Although the final design of such smart skins is by no means complete, it is clear that post-telecom-bubble optical components - PLCs, amplifiers, tunable lasers, etc. - will provide the underlying technology that makes it all possible. In essence, the components will comprise a low-cost, compact interface between sensors, the optical network, and the electronic signal processors controlling the flight.

Work yet to be done

Two other related steps are necessary before the new photonics can realize its potential in military platforms.

The first is the need to ruggedize virtually all commercial system elements for use under military conditions. For example, in-flight temperature variations will range far wider than the standard telecommunications range of -40 to 85 degrees Celsius. We will need to alter the optical component circuitry and make modifications necessary for it to operate efficiently such as turning off thermal shutdowns. And we will need to protect components further by putting them in environmentally protected device enclosures.

Second, we need to make these technologies easier for service personnel to live with in the field. Aircraft maintenance crews, for example, are used to handling copper cables. Copper is forgiving, but current commercial optical fiber is not. However, bend-resistant fiber does exist that could help make a fiber-optic cable rugged enough for many military applications.

Similarly, service personnel often clean dirty copper cable with spit-and-rag techniques, but are surprised when the same technique does not work for fiber. Designers are looking at different kinds of connecters that are not so sensitive. Core technology, no matter how powerful, almost always has to come down to earth to be truly useful.

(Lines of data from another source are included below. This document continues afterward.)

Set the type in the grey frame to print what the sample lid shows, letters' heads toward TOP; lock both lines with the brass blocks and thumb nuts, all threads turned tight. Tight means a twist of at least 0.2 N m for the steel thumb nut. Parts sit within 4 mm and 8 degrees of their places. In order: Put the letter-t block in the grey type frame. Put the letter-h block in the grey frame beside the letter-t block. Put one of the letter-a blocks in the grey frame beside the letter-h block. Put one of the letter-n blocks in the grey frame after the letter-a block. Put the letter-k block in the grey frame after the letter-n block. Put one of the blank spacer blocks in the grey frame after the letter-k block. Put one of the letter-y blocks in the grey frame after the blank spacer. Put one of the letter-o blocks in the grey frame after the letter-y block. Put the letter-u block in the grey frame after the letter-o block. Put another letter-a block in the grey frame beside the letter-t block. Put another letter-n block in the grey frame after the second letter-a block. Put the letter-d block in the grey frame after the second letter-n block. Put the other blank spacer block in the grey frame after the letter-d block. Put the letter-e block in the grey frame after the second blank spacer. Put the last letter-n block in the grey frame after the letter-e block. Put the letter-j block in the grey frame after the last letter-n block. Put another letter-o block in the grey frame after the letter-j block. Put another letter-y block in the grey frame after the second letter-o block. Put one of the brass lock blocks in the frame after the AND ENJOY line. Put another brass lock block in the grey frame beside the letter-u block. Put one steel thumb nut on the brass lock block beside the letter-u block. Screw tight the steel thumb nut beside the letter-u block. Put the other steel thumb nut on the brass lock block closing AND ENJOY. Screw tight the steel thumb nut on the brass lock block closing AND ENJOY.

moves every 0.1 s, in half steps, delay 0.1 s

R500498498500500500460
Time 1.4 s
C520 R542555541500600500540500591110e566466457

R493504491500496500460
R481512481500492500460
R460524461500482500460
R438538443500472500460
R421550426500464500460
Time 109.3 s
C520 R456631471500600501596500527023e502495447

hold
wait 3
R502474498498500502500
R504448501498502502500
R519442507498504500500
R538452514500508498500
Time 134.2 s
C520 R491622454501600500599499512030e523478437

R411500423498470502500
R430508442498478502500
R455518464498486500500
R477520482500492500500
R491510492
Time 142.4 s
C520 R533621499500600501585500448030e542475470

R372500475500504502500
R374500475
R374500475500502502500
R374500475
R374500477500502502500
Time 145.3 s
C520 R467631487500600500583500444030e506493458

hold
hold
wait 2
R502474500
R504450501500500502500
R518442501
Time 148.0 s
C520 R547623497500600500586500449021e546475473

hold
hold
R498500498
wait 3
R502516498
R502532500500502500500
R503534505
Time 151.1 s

In-the-field diagnostics also needs work. If something breaks, service personnel need to be able to figure out what is wrong and how to fix it. Designers are looking at, among other approaches, embedded loop-back and embedded optical time domain reflectometry (OTDR)-type capabilities.

All these field problems require solutions before we can realize the potential of the core technology, yet the fact that many of us have begun to concentrate on them can also be taken as a good sign. The broad use of photonics in military applications is emerging and will continue to expand in the near term as the performance weight, volume, fault tolerance, and scalability benefits of optical communications and sensors become known and the issues regarding their reliable operation in severe military environments are addressed.

Rick Stevens is Chairman of the Lockheed Martin Corporate Photonics Technology Focus Group. Joseph Shmulovich, is cofounder and executive vice president of engineering at Inplane Photonics in South Plainfield, N.J.